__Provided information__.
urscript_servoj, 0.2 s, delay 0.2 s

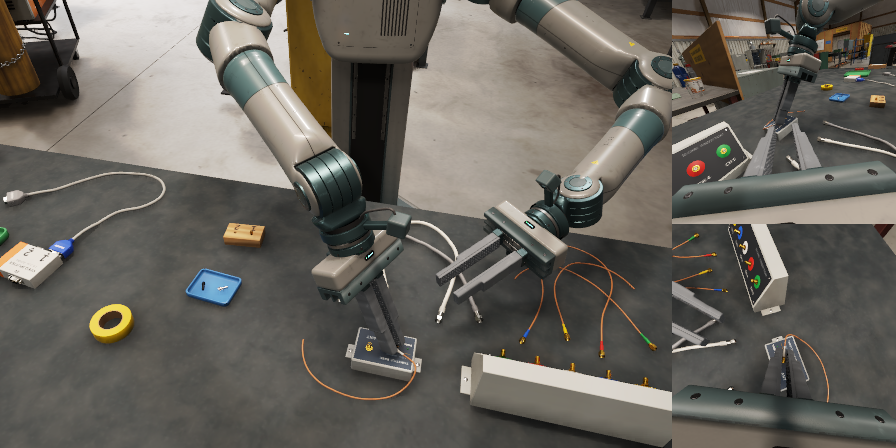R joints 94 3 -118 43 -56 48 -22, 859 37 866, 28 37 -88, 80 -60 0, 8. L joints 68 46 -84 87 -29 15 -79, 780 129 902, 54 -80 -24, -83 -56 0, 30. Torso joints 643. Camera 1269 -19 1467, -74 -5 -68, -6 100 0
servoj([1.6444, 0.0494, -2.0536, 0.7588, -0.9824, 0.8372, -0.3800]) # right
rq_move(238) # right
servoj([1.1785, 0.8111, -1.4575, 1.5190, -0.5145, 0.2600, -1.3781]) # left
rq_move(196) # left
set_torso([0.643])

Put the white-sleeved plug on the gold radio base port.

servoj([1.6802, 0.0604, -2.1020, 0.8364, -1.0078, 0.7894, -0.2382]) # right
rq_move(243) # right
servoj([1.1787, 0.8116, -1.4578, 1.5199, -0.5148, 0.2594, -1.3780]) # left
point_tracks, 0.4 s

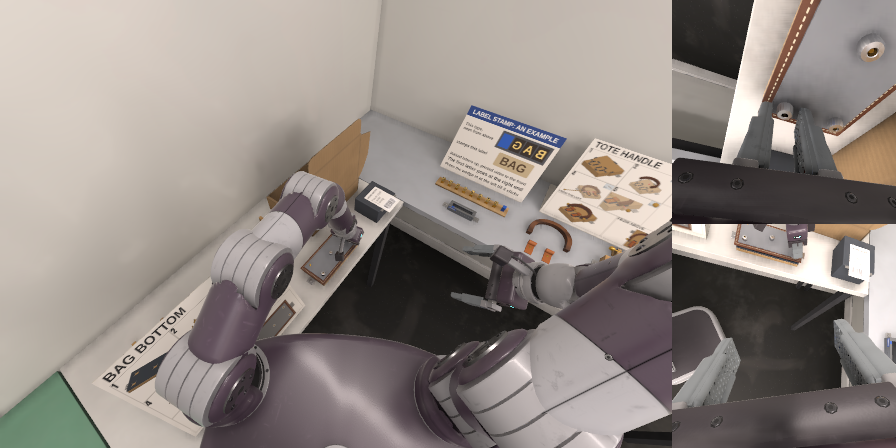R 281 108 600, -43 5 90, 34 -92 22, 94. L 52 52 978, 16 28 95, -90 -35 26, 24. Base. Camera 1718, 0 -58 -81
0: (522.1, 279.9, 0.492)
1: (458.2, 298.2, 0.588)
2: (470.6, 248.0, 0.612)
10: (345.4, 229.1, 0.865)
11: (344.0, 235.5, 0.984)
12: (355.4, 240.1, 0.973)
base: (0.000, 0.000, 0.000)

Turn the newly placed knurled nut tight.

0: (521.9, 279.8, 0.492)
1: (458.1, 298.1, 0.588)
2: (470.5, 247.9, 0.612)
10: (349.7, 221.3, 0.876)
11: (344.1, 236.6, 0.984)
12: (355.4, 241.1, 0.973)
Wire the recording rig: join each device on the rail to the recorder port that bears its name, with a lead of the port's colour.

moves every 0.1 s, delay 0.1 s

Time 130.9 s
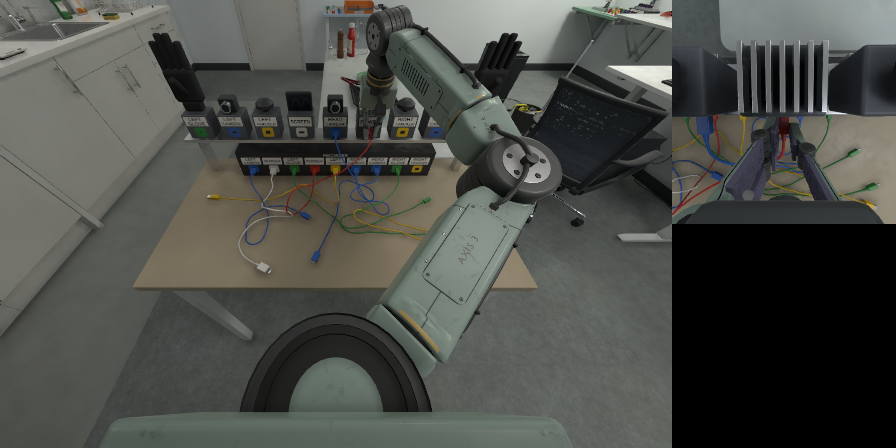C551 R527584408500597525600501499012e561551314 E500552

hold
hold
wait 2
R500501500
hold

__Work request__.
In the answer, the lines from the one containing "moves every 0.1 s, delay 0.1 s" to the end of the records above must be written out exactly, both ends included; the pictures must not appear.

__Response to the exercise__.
moves every 0.1 s, delay 0.1 s

Time 130.9 s
C551 R527584408500597525600501499012e561551314 E500552

hold
hold
wait 2
R500501500
hold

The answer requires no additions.